The Inside Track on Firefox Development.
« I Hate Comcast | Main | Justification »
June 21, 2006
SpellCheck
I was just now talking to Brett, who's been working on Spell Check for the past few weeks. One of the difficulties Firefox 2.0 faces is that there's no compatibly licensed pan-language dictionary. We're using MySpell now, which is LGPL for English only, I think. From what I'm told, we'd really like to use ASpell, because their dictionaries are way better, but because they are GPL, we can't. IANAL, so I can't give all the reasoning behind any of this.
What this means anyway is that we have an dictionary for English now that marks "Firefox" as a misspelling and our experience for users in other languages is that they have to manually go and download a dictionary.
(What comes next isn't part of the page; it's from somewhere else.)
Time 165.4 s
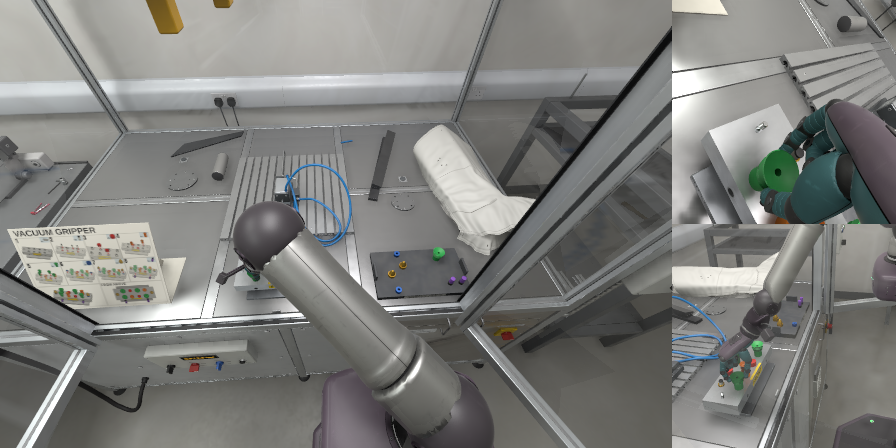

That sucks.
It'd be great if ASpell was also available under a compatible license, or some other compatibly licensed dictionary of similar quality were to emerge.
Posted by ben at June 21, 2006 10:04 AM
Comments
One problem I had with Firefox 2.0's spellcheck is that if you have a really large textbox (like, editing a large article on Wikipedia), Firefox will hang for a bit so it can underline stuff in red. I know there's probably no way to avoid this, but for the average Joe it's "crashing" and something should probably be done about it.
Posted by: Harrison at June 21, 2006 10:59 AM
There is hunspell on MPL/GPL/LGPL which is regarded as one of the best spellcheckers.
http://hunspell.sourceforge.net/
See also https://bugzilla.mozilla.org/show_bug.cgi?id=319778
Posted by: marcoos at June 21, 2006 11:19 AM
I've seen the same problem as Harrison, and its even worse on older systems.
If there are more than X amount of words, could there be some resumabnle 'timeouts' to fake an asynch call?
As for the current Dict, why not bundle it with a modified version that includes 'Firefox'? Surely under thr LGPL we can do that ;).
I do agree, a tri-licensed dictionary would be great, but I guess that is the downfall of the tri-license.
Posted by: Jed at June 21, 2006 11:21 AM
That's frustrating news about the ASpell license. What about the Mac version? Is there any chance of just interfacing into the native OSX dictionary for cross-application goodness? Or are we looking at ‘Password Manager vs. Keychain’-esque duplication?
Posted by: Ben Ward at June 21, 2006 11:24 AM
Since it's all open-source, what prevents from adding Firefox to the English dictionary we ship?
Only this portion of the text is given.